Sixteen-year-old Ada and her twin brother, Livio, are compelled by law to settle their family's debts arising from bankruptcy by serving the state. Ada successfully escapes, betraying Livio in the process, leaving him to bear the weight of the family's legacy alone. She encounters other fugitives like herself and seeks refuge in an overlooked harbor area on the outskirts of the city. Plagued by guilt, Ada faces the choice of persisting in her quest for freedom or sacrificing what little remains to reunite with her beloved brother.
Ada is a young woman, 16 years of age, whose family’s bankruptcy turns her life upside down. The title is a symbolic reference to Kafka’s unfinished novel Amerika (The Man Who Disappeared).
The film is the final chapter in a trilogy on adolescence: a path in three acts, each of which recounting how adolescents deal with the world created by the prior generation, through roles suddenly making them key figures in building their own futures, but where their freedom of action must constantly bend to society’s demands.
Amerika arose from the relaboration of a personal history involving my family’s bankruptcy, and from a recent news story titled Children pledged to loan sharks to perform undeclared work and pay off the family’s debts, a new practice for paying off loans that some loan sharks were using to seize perpetual control over the amount owed them. As the story went on to report, “It’s the children who pay for their families...”.
The story of Amerika is a story that belongs to our own time. A reflection on inheritance and on the society we are building, it casts light on what we imagine can happen to these new generations represented here by the sons and daughters who will be required to pay for the mistakes made by those who came before them.
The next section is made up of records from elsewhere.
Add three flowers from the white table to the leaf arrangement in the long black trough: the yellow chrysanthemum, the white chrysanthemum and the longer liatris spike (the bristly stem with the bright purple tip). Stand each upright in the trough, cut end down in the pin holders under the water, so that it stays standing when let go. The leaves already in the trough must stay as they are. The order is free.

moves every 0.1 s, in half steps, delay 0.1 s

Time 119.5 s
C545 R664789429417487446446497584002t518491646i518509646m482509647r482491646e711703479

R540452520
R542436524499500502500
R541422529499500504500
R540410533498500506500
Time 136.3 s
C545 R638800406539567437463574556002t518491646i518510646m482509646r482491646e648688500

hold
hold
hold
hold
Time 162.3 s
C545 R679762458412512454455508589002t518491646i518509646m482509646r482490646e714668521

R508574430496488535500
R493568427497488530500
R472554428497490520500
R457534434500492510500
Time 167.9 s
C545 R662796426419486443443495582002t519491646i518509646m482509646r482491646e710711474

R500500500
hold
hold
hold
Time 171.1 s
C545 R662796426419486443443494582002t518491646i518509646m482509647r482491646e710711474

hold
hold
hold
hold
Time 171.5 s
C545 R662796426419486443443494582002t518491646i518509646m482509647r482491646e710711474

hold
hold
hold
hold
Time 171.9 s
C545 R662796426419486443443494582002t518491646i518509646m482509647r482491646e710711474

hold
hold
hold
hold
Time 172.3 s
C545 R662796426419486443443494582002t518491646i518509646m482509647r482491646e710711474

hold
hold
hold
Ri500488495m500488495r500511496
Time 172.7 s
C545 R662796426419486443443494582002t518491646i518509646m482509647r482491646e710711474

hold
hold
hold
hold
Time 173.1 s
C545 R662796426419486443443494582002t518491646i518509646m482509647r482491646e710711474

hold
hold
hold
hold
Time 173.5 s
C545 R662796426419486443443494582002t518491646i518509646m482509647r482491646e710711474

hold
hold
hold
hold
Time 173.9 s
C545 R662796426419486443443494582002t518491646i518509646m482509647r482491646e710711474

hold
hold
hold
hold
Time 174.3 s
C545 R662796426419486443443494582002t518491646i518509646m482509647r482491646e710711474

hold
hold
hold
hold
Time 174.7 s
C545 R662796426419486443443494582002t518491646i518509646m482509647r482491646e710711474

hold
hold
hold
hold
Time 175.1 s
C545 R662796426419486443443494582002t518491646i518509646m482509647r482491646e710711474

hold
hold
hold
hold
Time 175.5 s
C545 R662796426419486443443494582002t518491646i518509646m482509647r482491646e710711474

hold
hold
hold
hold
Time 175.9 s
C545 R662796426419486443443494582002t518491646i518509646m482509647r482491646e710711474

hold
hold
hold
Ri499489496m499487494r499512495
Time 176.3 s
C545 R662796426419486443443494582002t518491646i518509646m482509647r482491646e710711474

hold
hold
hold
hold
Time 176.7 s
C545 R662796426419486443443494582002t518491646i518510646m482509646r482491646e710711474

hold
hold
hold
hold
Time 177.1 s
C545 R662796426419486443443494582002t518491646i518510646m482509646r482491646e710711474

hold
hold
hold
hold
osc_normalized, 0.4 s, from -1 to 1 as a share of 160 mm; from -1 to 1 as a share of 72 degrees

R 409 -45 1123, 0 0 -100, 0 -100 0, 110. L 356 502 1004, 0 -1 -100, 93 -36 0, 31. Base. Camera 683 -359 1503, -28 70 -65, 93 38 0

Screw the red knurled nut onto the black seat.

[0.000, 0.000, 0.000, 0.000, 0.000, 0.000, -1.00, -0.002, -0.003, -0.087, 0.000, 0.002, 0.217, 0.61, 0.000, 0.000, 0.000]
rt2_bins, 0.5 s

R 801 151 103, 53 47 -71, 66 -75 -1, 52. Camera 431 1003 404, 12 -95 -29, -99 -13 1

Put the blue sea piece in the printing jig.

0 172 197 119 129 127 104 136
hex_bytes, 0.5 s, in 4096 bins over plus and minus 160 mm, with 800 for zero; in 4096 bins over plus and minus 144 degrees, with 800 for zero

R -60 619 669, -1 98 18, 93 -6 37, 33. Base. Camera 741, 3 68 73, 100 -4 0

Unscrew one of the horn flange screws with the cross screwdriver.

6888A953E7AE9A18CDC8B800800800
With Amerika, I am interested in building an altered vision of the world, because this discarding procedure allows me to point out and heighten certain dynamics and issues of the society we live in. The work aspires to create an invented world, setting it in a reality that the audience can visibly recognize. The process put into play here is what we might define as science fiction realism. The dynamics within Amerika’s world are not the opposite of those governing our society, but deviate slightly from them, thus placing the film not in a near future, but in an altered present.